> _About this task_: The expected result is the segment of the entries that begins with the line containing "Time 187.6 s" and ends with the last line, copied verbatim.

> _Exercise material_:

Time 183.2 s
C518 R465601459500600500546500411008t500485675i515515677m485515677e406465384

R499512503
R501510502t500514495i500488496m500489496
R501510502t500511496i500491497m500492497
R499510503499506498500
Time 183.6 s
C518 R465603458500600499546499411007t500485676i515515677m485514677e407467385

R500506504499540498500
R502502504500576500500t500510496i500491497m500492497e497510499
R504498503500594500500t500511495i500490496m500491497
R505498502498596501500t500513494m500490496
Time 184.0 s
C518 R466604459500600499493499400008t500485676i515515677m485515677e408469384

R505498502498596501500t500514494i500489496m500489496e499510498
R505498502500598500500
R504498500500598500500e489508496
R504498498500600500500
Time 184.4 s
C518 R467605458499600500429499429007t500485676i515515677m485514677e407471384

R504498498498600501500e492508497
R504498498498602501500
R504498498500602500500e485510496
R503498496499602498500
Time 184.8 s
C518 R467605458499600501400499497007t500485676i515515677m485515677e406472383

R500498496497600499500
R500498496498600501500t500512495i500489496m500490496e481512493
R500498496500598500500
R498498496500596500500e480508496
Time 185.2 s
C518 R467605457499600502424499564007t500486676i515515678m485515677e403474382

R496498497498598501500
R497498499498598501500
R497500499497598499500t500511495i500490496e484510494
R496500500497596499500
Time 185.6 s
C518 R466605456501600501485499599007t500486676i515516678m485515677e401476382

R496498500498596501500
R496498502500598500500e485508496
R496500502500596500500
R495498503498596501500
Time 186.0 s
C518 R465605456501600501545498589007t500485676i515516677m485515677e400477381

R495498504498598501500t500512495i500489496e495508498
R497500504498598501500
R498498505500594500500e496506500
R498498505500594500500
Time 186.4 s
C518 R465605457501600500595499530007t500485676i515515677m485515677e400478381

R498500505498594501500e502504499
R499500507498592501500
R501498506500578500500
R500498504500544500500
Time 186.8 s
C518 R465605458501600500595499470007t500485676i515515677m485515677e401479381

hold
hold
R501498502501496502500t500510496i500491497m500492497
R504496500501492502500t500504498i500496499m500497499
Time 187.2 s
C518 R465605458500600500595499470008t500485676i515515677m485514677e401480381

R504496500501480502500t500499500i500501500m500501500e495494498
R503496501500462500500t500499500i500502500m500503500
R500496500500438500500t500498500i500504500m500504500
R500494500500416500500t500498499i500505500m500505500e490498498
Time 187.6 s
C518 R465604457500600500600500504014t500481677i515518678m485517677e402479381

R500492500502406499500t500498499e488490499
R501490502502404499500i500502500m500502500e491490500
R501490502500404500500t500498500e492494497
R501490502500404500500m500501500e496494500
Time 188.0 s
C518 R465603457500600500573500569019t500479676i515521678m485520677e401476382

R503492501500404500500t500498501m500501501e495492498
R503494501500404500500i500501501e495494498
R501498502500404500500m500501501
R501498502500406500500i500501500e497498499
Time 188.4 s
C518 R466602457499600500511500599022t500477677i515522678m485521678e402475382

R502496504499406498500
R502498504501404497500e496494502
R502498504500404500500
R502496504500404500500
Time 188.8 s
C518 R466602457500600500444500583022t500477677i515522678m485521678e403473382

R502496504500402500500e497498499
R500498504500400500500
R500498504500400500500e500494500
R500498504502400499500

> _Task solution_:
Time 187.6 s
C518 R465604457500600500600500504014t500481677i515518678m485517677e402479381

R500492500502406499500t500498499e488490499
R501490502502404499500i500502500m500502500e491490500
R501490502500404500500t500498500e492494497
R501490502500404500500m500501500e496494500
Time 188.0 s
C518 R465603457500600500573500569019t500479676i515521678m485520677e401476382

R503492501500404500500t500498501m500501501e495492498
R503494501500404500500i500501501e495494498
R501498502500404500500m500501501
R501498502500406500500i500501500e497498499
Time 188.4 s
C518 R466602457499600500511500599022t500477677i515522678m485521678e402475382

R502496504499406498500
R502498504501404497500e496494502
R502498504500404500500
R502496504500404500500
Time 188.8 s
C518 R466602457500600500444500583022t500477677i515522678m485521678e403473382

R502496504500402500500e497498499
R500498504500400500500
R500498504500400500500e500494500
R500498504502400499500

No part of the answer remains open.